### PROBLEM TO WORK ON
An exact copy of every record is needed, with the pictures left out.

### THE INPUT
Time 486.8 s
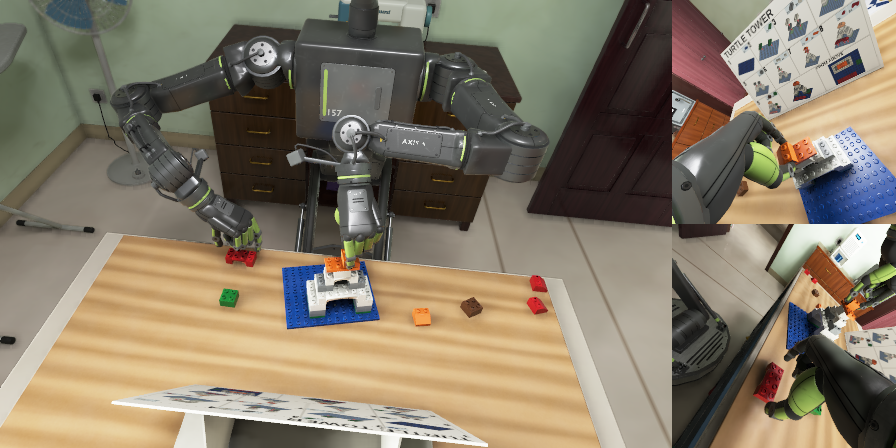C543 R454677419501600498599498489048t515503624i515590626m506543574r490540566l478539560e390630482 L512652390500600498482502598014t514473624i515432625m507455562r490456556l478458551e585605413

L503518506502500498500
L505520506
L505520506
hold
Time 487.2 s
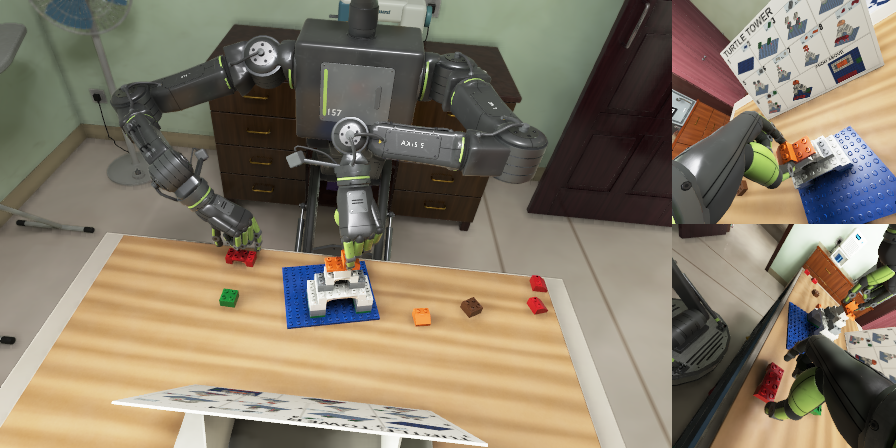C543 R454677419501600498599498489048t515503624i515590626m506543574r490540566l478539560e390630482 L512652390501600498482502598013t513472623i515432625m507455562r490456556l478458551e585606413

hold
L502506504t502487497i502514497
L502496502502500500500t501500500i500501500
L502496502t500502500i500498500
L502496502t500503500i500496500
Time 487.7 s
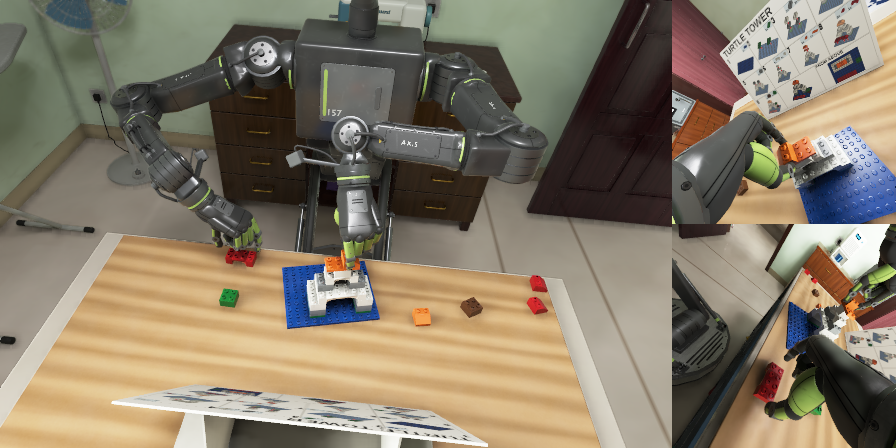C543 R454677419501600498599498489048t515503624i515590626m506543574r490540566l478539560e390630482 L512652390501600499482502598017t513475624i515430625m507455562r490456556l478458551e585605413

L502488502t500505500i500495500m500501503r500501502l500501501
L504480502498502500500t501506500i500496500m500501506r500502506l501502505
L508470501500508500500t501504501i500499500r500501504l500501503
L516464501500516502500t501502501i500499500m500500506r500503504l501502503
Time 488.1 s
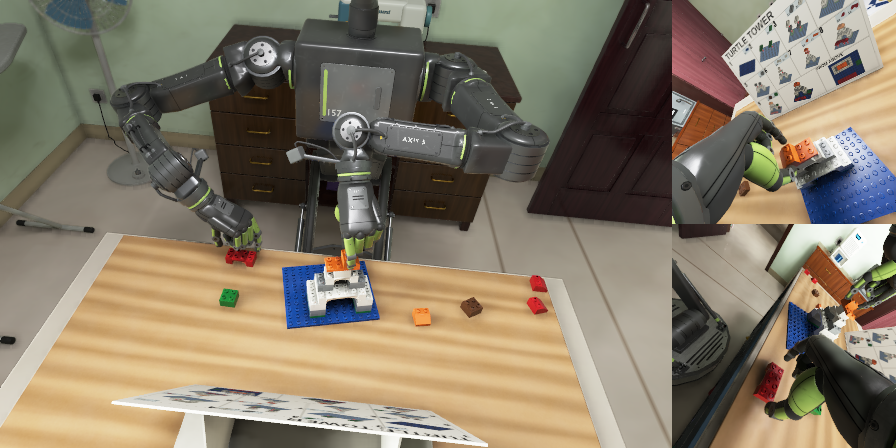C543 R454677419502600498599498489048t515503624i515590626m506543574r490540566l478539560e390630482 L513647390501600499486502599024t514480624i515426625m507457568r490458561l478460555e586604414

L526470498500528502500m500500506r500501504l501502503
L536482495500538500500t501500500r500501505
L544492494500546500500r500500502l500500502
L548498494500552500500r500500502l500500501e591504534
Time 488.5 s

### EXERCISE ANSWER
Time 486.8 s
C543 R454677419501600498599498489048t515503624i515590626m506543574r490540566l478539560e390630482 L512652390500600498482502598014t514473624i515432625m507455562r490456556l478458551e585605413

L503518506502500498500
L505520506
L505520506
hold
Time 487.2 s
C543 R454677419501600498599498489048t515503624i515590626m506543574r490540566l478539560e390630482 L512652390501600498482502598013t513472623i515432625m507455562r490456556l478458551e585606413

hold
L502506504t502487497i502514497
L502496502502500500500t501500500i500501500
L502496502t500502500i500498500
L502496502t500503500i500496500
Time 487.7 s
C543 R454677419501600498599498489048t515503624i515590626m506543574r490540566l478539560e390630482 L512652390501600499482502598017t513475624i515430625m507455562r490456556l478458551e585605413

L502488502t500505500i500495500m500501503r500501502l500501501
L504480502498502500500t501506500i500496500m500501506r500502506l501502505
L508470501500508500500t501504501i500499500r500501504l500501503
L516464501500516502500t501502501i500499500m500500506r500503504l501502503
Time 488.1 s
C543 R454677419502600498599498489048t515503624i515590626m506543574r490540566l478539560e390630482 L513647390501600499486502599024t514480624i515426625m507457568r490458561l478460555e586604414

L526470498500528502500m500500506r500501504l501502503
L536482495500538500500t501500500r500501505
L544492494500546500500r500500502l500500502
L548498494500552500500r500500502l500500501e591504534
Time 488.5 s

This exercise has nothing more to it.